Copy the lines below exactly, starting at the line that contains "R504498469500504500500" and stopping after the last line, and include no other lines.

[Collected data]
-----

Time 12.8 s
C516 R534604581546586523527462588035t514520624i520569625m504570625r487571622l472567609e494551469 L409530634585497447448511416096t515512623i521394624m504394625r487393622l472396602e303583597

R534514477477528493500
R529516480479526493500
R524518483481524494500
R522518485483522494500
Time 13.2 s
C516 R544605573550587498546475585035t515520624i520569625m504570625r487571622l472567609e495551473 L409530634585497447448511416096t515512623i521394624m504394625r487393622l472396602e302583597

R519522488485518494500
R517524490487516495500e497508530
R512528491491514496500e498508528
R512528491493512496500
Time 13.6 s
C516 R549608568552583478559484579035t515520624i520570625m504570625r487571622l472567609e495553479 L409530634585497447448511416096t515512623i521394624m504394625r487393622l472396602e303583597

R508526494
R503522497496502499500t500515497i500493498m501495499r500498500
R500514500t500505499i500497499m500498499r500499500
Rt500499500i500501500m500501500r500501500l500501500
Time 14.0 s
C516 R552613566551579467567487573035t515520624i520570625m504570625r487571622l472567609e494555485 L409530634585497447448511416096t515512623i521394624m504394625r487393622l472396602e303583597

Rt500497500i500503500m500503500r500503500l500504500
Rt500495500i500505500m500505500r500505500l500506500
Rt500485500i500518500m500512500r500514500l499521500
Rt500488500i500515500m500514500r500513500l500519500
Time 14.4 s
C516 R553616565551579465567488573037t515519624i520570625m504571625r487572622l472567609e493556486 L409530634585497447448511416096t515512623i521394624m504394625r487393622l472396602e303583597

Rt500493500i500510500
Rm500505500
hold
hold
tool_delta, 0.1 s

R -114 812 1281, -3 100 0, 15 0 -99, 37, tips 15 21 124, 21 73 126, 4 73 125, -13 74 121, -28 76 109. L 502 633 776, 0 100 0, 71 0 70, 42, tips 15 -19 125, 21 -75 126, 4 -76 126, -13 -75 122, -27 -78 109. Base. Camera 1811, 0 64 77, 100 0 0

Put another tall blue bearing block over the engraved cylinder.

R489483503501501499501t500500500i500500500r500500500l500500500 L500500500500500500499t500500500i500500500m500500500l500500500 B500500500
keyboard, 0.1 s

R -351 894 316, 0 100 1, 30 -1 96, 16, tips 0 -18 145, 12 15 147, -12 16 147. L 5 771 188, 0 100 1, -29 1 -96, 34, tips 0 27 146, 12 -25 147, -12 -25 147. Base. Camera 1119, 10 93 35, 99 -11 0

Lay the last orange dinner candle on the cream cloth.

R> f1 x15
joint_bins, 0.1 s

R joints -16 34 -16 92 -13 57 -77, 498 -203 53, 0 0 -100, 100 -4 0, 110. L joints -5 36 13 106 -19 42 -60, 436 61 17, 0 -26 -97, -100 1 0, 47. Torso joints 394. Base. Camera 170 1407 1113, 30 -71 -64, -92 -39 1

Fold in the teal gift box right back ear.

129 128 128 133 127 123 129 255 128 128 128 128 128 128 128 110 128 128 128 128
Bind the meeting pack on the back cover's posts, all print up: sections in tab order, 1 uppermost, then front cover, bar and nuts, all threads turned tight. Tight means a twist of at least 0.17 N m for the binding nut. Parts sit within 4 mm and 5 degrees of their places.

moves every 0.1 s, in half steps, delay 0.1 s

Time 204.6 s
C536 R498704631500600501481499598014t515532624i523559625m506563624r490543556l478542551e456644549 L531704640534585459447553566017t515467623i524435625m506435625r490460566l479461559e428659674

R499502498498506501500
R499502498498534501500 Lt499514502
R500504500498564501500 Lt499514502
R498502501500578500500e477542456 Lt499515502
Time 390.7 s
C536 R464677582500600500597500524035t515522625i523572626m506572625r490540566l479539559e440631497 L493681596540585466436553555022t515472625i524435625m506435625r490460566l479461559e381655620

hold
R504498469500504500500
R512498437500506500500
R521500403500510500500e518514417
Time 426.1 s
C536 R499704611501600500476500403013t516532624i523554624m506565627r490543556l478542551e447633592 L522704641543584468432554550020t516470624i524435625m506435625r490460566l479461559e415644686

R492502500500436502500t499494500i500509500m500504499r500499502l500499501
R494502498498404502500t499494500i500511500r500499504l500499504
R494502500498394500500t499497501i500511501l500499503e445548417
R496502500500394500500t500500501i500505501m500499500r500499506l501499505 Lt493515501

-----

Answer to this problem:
R504498469500504500500
R512498437500506500500
R521500403500510500500e518514417
Time 426.1 s
C536 R499704611501600500476500403013t516532624i523554624m506565627r490543556l478542551e447633592 L522704641543584468432554550020t516470624i524435625m506435625r490460566l479461559e415644686

R492502500500436502500t499494500i500509500m500504499r500499502l500499501
R494502498498404502500t499494500i500511500r500499504l500499504
R494502500498394500500t499497501i500511501l500499503e445548417
R496502500500394500500t500500501i500505501m500499500r500499506l501499505 Lt493515501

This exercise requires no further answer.